Getting ready for another restful (ha ha) night in the hospital. If all goes well tonight and with a few morning tests and paperwork, I should be outta here by mid afternoon. Thanks to everyone for getting me through week one, but the blogs will continue. There is certainly a lot more work to do. The kids are very excited to see me, as am I. Goodnight and love to you all.

Friday afternoon

Still on launching pad for tomorrow afternoon. Having a pretty good day. No nausea or lightheadness today. Pain is becoming tolerable. Contemplating which mediocre dinner I will order. Had quite a few friends visit today, really helped keep me going. Continuing to thank God for aligning all this to happen. My life would never and will never be the same. I get a second chance! I initially did not see this opportunity. Life challenges us to recognize our opportunities, which are not always evident. Keep your eyes open. I have another 7 weeks at home for reflection, I hope I make the best of it. Peace.

Friday morning Day 5

Started the day early again, but feeling pretty good. Kathy and I took laps and did crosswords at 6 am today. Had a good breakfast and met with Dr. Markowitz. He ordered my pacing wires out and going home tomorrow (as long as no problems) A little scary but if they think I’m ready I have to listen to my doctors.
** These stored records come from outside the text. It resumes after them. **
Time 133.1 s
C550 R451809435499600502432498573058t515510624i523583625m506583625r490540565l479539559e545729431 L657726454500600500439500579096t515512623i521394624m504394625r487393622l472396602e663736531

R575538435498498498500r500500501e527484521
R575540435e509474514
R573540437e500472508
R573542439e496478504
I will continue walking today to build my strength. Pulling my wires was not pleasant. The pacing wires are coiled wires resting against the heart wall (one atrial and one ventricular) and then are sutured to my skin on my chest. Without being too graphic, pulling a wire off your heart and out through your chest wall is a little freaky. It’s done now and I have to be closely monitored all day. Pain is better and fatigue is high but I am really set up at home for support. Just cannot believe after all I had done this week I can go home. Even as a doctor that performs high tech eye surgery, the human body never ceases to amaze me. Until later.